The majority of tools available today refer to the misuse detection model, meaning that administrators need to regularly update vulnerabilities database. Instead, commercial tools available for anomaly detection have limitations in detecting real intrusions, and Neural The network is an efficient way to improve the performance of these IDS systems. Applying the Neural Network approach to Intrusion Detection, we first have to expose NN to normal data and to attacks to automatically adjust coefficients of the NN during the training phase. Performance tests are then conducted with real network traffic and attacks.


3 Employed classification techniques

In this section, we briefly review the data mining techniques that are employed in our models to evaluate performances and make comparisons.

Feedforward Neural Network – They consist of a series of layers. The first layer has a connection from the network input. Each subsequent layer has a connection from the previous layer. The final layer produces the network’s output. A feedforward network with enough neurons in the hidden layers can fit any finite input-output mapping problem.

Radial basis function – Similarly to the previous one, they consist of two layers. A hidden radial basis layer and an output linear layer. The transfer function is described by a radial basis function with its maximum to 1 when the input is 0.

Clustering Technique – Clustering data is an excellent application for neural networks. This process involves grouping data by similarity. Self-organizing maps algorithm is a unique method in that it combines the goals of the projection and clustering algorithms. It can be used at the same time to visualize the clusters in a dataset and to present the set on a two-dimensional map.


4 Methodology

Let us focus on the implementation of the model. The IDS system proposed in this work is the result of several key activities depicted in figure 1.

key_activities

1. Dataset – The dataset used for training the model is known as NSL-KDD, which is provided by DARPA2. It is a refined version of its predecessor and it has been widely used for simulating and testing the IDS systems. A second database containing new attack patterns has been used for testing. For more details about the datasets, please refer to section 5.1 under Experiments and Results. Each record is described by 42 attributes unfolding different features of the flow and a label assigned to each either as an attack-type or as normal.
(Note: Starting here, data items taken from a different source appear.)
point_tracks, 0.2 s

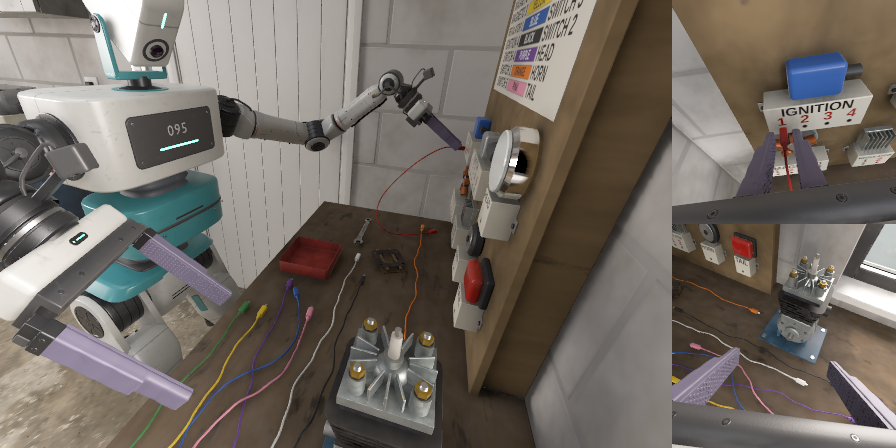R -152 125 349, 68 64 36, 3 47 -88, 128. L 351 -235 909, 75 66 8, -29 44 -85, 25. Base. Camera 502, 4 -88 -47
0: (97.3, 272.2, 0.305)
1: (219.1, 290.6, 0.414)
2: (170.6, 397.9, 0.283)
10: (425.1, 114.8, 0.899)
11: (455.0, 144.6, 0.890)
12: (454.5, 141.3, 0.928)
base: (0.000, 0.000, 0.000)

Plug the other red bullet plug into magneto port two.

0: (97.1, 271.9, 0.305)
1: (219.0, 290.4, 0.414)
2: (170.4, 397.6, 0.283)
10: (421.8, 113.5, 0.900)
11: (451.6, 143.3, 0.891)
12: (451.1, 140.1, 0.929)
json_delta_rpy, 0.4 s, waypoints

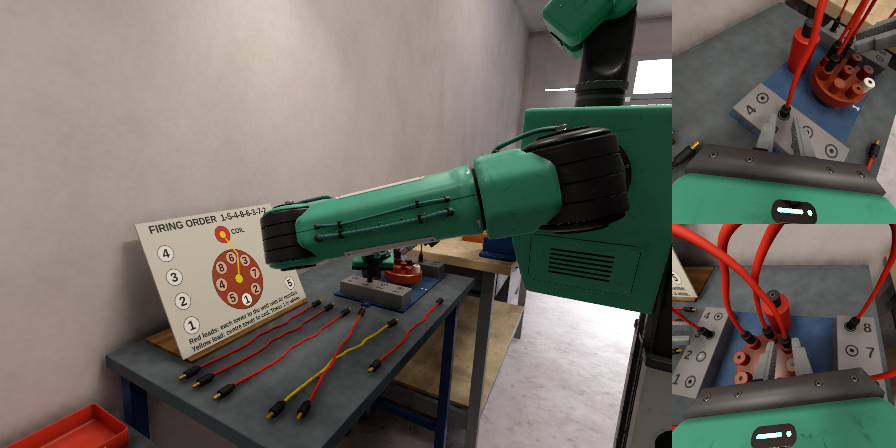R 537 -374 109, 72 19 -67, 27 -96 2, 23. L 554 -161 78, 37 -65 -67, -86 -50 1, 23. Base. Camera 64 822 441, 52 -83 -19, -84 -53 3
2. Pre-processing – To facilitate the analysis, the whole dataset has been split by two. On one side the input matrix with the 41 attributes that characterize the connection; on the other hand the target matrix which contains only the labels.
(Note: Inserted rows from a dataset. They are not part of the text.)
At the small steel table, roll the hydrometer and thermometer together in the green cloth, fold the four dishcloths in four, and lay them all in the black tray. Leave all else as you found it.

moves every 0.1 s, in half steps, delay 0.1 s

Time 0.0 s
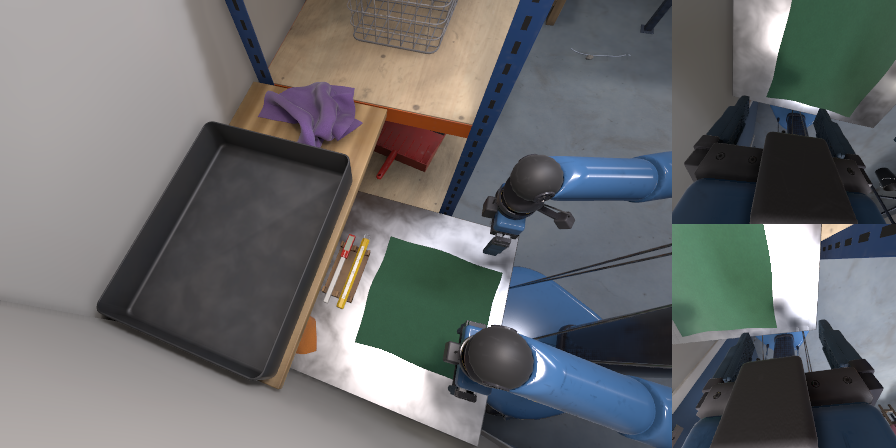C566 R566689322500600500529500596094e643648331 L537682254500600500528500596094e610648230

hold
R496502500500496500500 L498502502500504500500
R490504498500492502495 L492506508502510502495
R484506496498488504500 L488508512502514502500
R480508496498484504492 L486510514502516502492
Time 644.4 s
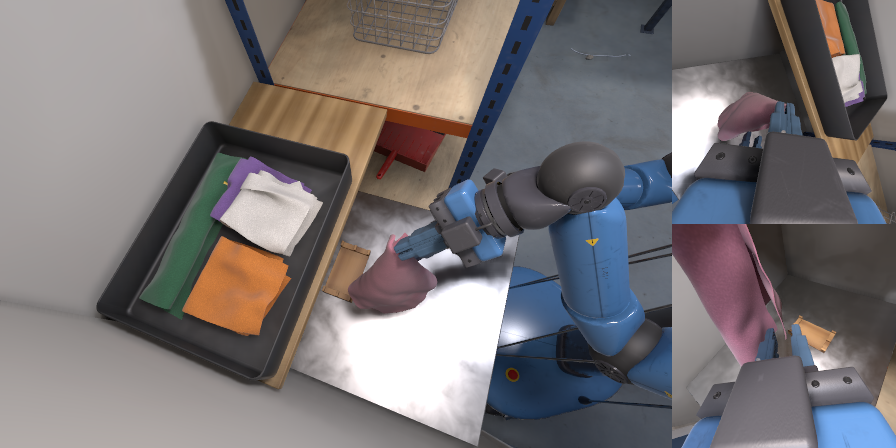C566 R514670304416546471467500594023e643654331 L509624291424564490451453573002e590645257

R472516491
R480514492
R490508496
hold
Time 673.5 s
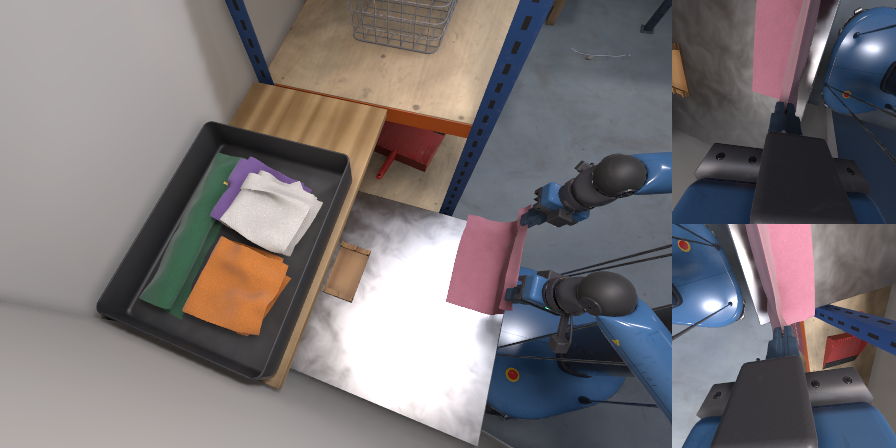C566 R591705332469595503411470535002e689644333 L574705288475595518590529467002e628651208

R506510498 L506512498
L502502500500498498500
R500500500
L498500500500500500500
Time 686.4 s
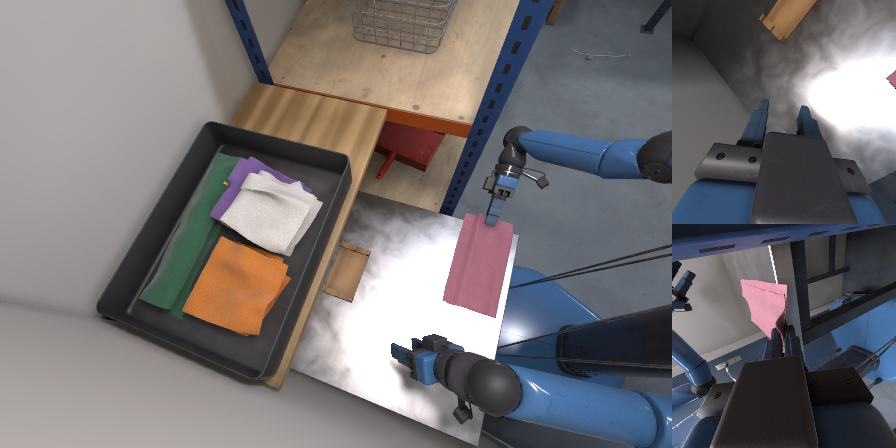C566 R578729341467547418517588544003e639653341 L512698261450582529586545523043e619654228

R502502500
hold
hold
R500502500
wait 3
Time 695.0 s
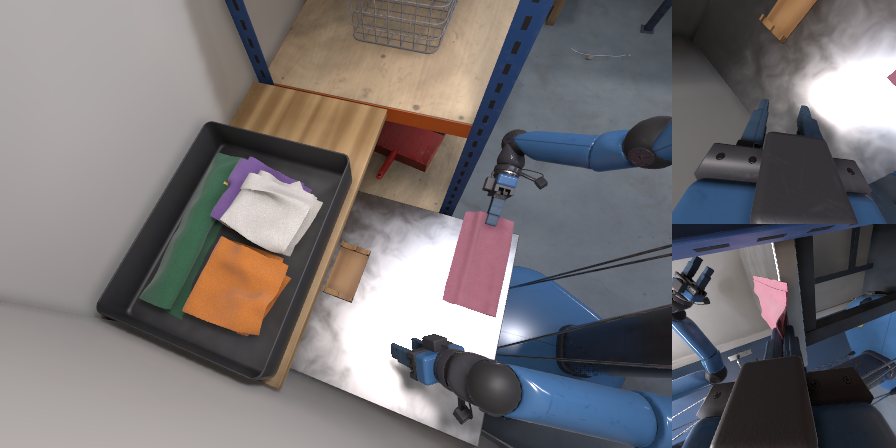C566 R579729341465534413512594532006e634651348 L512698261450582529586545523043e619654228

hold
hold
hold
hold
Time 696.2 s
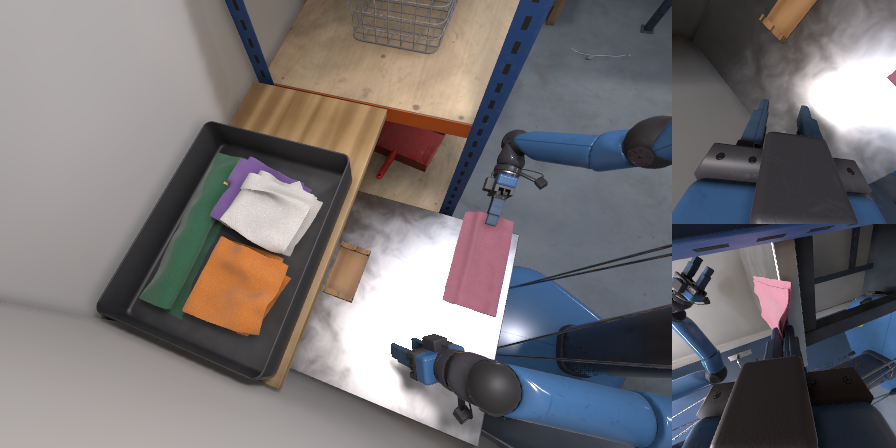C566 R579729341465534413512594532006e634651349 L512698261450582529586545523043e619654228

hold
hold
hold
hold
3. Codification – A neural network works best only on numerical data, which requires conversion of the textual data in the dataset to a numerical value. For this reason the variables ’protocol type’, ’service’, ’flag’, and ’label’ (from the input and target matrix) need to be converted into numerical values. To do the required conversion, a slight Matlab program has been developed in order to map the text into numbers. The next table shows how we mapped variables into numerical attributes. The attack classes are mapped with 5 digits and constitute the output value. The other attributes are simply mapped with numerical values in a range from 1 to 81.

labels

The whole mapping process took about 45 minutes.

4. Normalization – In ANN we need to normalize the inputs, otherwise, the network will be ill-conditioned. It is done to have the same range of values for each of the inputs to the ANN model. This can guarantee stable convergence of weight and biases.

5. Features selection – High-dimensional data are very common in network sniffing due to the multiple features that the sniffer is able to capture. These attributes are not always convenient and one approach is to reduce the dimension of the feature space using a well-suited technique namely Principal Component Analysis (PCA). Its outcome is to project a feature space onto a smaller subspace. By selecting the most important features – called principal components – we improved performances and saved computational time. That was a very important goal to reach. Thus, the final dataset undergo a dimensionality reduction and contains 15 features.

6. Classification techniques – For the analysis, Matlab 2018a v9.4.0 has been used with the integrated Neural Network Toolbox for pattern recognition. The system is a CPU Intel Core i5 @1.7GHz and 8GB of RAM. The operating system is a Microsoft Windows 10 Enterprise edition.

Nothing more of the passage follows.